The dangers of making mutual fund investments in Singapore

Each year, many individuals in Singapore decide to invest in mutual funds. While this can be a wise investment choice, there are several dangers that investors should be aware of before making this type of investment. This article will discuss some of the risks associated with mutual fund investments in Singapore and provide tips on minimising these risks. This information will help you make informed decisions about your financial future. Thank you for reading.


Investment risk

The most significant risk associated with mutual fund investments in Singapore is losing some or all of your money. It is because mutual funds are not insured, and the value of mutual fund units can go up and down. Additionally, mutual funds tend to have high management fees, which can reduce the returns on your investments. Therefore, it is essential to conduct research and understand the mutual funds you are considering investing in before making a commitment.


Market risk

Another risk associated with mutual funds in Singapore is market risk, which is the risk that your mutual fund will suffer losses due to market volatility. The value of mutual funds can be affected by various factors, such as economic cycles and current events. It is crucial to understand the markets in which your mutual funds are invested and how they might react to changes in the economy or political climate.
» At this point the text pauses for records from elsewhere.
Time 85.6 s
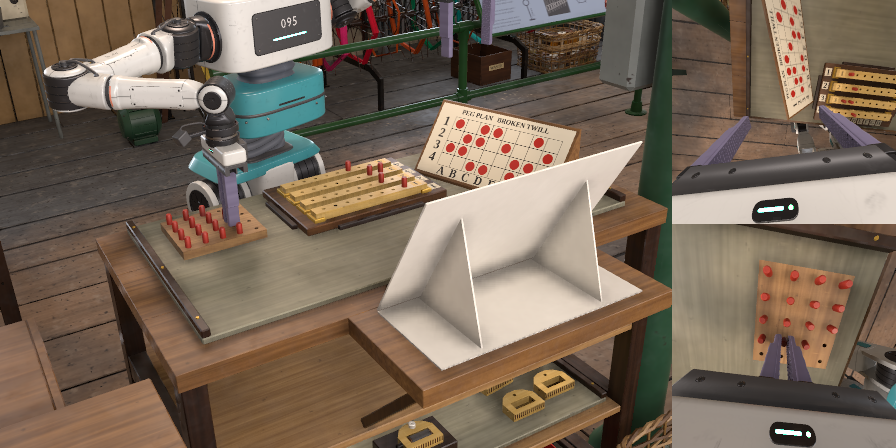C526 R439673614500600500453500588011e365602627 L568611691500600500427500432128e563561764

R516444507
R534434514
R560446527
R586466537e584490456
Additionally, market risk is compounded by mutual funds being actively managed. It means that although mutual funds can be an excellent way to diversify your investments, your mutual fund manager may make bad investment decisions, which could result in losses for you.


Liquidity risk

Another risk associated with mutual fund investments in Singapore is liquidity risk. It refers to the possibility that you may need more time to quickly convert your mutual fund units into cash in times of need. Mutual funds are generally considered illiquid investments, meaning they can take a long time to convert back into cash. As such, it is important to only invest in mutual funds if you are sure you will not need to access the funds quickly.


Regulatory risk

There is also the possibility that regulatory changes could adversely impact your mutual fund investments in Singapore. Since mutual funds are regulated by the Monetary Authority of Singapore (MAS), they are subject to changes in MAS regulations and supervision from time to time. Before making any investments, it is crucial to ensure that you understand the MAS regulations that apply to mutual funds.


Currency risk

Mutual funds in Singapore are also subject to currency risk. It is the risk that exchange rate changes could affect your investments’ value. For example, if you invest in mutual funds denominated in US Dollars and the Singapore Dollar appreciates against the US Dollar, this could reduce your returns on investment. It is, therefore, essential to be aware of currency risks before investing in foreign currency-denominated mutual funds.


Manager risk

Finally, there is also the possibility that the mutual fund manager may perform better than expected. Mutual funds are actively managed, which means that the fund’s performance will depend to some extent on the skill and experience of the manager. As such, it is crucial to select a reputable manager with a track record of producing good returns for investors.


Tips to minimise risk

Finally, there are several tips that you can follow to help minimise the risks associated with mutual fund investments in Singapore. Firstly, it is crucial only to invest an amount of money you are comfortable losing should your investment perform differently than expected. Additionally, research is critical – ensure you understand the different types of mutual funds and the markets they are invested in before committing your money.


Another critical step to take is to diversify your investments. Investing in many mutual funds can spread the risk across different markets and asset classes. It is essential to review your investments regularly and make sure that they are still aligned with your financial goals.


Finally, it is also essential to diversify your investments and put only some of your eggs in one basket. It will help to reduce the overall risk of loss should one investment perform poorly.



Mutual fund investments in Singapore can be an excellent way to diversify your portfolio and generate returns. However, it is vital to understand the risks associated with these investments before committing any money. 


By following the tips outlined above and taking the time to research different options, you should minimise your risk and make informed decisions when investing in mutual funds. With the right approach, mutual fund investments can be a great way to invest and achieve your financial goals.